To assess differences between A-PRS and oA-PRS, we performed pathway-enrichment analysis (eTable 1, links.lww.com/WNL/C25, for A-PRS, and eTable 2, links.lww.com/WNL/C26, for oA-PRS). Biological processes related to Aβ metabolism and oligomerization represented 6 of the 12 (50%) and 5 of the 7 (71%) significantly enriched pathways when the analysis was performed based on genes assigned to SNVs used in the A-PRS or oA-PRS, respectively (Figure 2).

Figure 2
Figure 2 Overlap Between Enriched GO Biological Processes in the A-PRS and oA-PRS

In bold are GO biological processes involved in amyloid pathology. A-PRS = Alzheimer’s PRS; GO = Gene Ontology; oA-PRS = optimized Alzheimer’s PRS; PRS = polygenic risk score.

Demographic Description of the ADNI Validation Cohort

We selected 230 control participants from the ADNI cohort43 to validate the oA-PRS. Two participants with the APOE ε2/ε4 genotype were excluded. This ADNI validation cohort had a mean age of 76.6 years and a mean MMSE score of 29.3, similar to the INSIGHT cohort.18 Sex distribution was significantly different between cohorts (p = 0.002). Finally, 90 (39.5%) participants from the ADNI cohort were classified as amyloid (+), which was significantly higher than in the INSIGHT cohort (p = 0.0002). In addition, amyloid (−) participants in the validation cohort had lower CL values than amyloid (−) participants in the discovery cohort (p = 0.03), whereas the opposite was observed for amyloid (+) participants (p = 0.0042). As observed in the discovery cohort, the proportion of ε4 carriers was higher in the amyloid (+) group (p = 0.004) (Table 2).

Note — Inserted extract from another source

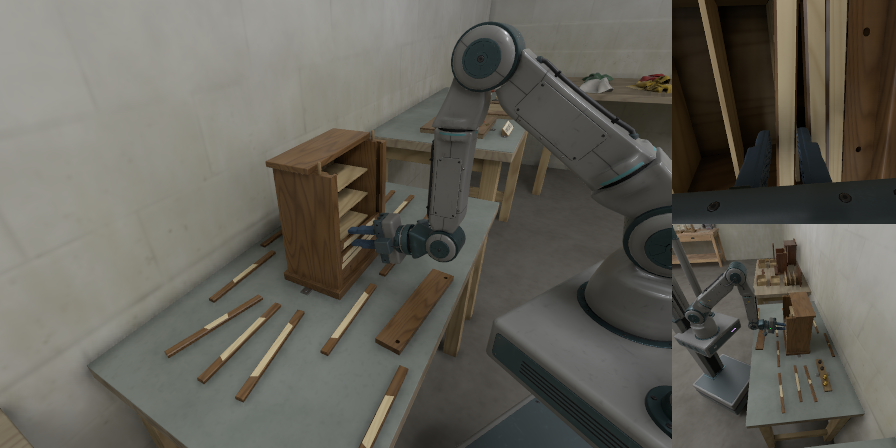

Likewise, the CL values followed a non-normal distribution, and no significant correlation was found between age and CL status. However, age was still included in the models to make them comparable with the INSIGHT analyses.

Validation Cohort: PRS Association With Amyloid Status

The 2 PRSs developed in the discovery cohort were tested in the validation cohort. The A-PRS was not significantly associated with amyloid status in the validation cohort even after stratifying by APOE genotype (Figure 3A and Table 3). As expected, APOE was also strongly associated with amyloid status (OR = 3.36 [1.73–6.7]).

Figure 3
Figure 3 PRS in Amyloid (+) and Amyloid (−) Participants From the ADNI Cohort: A-PRS (A and B) and oA-PRS (C and D)

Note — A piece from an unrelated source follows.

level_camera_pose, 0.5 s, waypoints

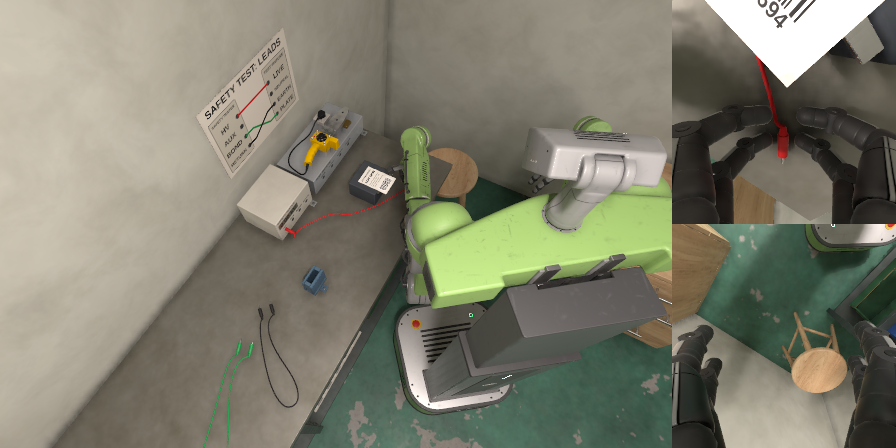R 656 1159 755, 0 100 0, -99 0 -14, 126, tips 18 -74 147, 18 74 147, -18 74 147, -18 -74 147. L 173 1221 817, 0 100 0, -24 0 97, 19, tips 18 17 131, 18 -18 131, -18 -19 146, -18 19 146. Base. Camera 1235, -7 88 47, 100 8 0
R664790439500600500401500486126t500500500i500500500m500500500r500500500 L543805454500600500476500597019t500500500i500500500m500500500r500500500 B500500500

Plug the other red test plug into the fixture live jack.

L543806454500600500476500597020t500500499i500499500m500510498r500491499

Green-colored violin plots correspond to amyloid (−) participants, whereas orange-colored plots correspond to amyloid (+) participants. Each participant is represented by a colored dot corresponding to their APOE status: dark green for ε2/ε2, orange for ε2/ε3, violet for ε3/ε3, pink for ε3/ε4, and light green for ε4/ε4. For the stratified graphs, participants who did not carry any ε4 allele were classified as “E4 noncarrier,” and those who did were classified as “E4 carrier.” The A-PRS was not significantly associated with amyloid status in the whole ADNI cohort (A) (p = 0.05) or in the APOE-stratified groups (B). The oA-PRS is significantly associated with amyloid status in the whole cohort (C) (p = 0.049) and in the ε4 carriers (D) (p = 0.012); asterisks indicate statistically significant differences (*p < 0.05). The A-PRS and oA-PRS were not significantly different between APOE statuses among amyloid (+) and (−) participants. A-PRS = Alzheimer’s PRS; oA-PRS = optimized Alzheimer’s PRS; PRS = polygenic risk score.

However, the oA-PRS was significantly associated with amyloid status in the validation cohort (Table 3 and Figure 3C), independent of the addition of APOE status in the model. This association remained significant in the APOE ε4 carriers, as observed in the INSIGHT discovery cohort (Table 3 and Figure 3D). In this case, however, there was no significant correlation between oA-PRS and CL values (total group: ρ = 0.046, p = 0.49; amyloid [−]: ρ = −0.075, p = 0.36; amyloid [+]: ρ = −0.0017, p = 0.99).

Demographic Description of the EADI Cohorts

Finally, we tested the power of the oA-PRS to discriminate between controls and patients with AD in the EADI study. After excluding participants for whom data for age or APOE genotype were not available and participants who were APOE ε2/ε4, we had a total of 8,515 participants (Table 2). As expected, the AD group had a higher percentage of APOE ε4 carriers than the control group (47.9% vs 18.7%, respectively).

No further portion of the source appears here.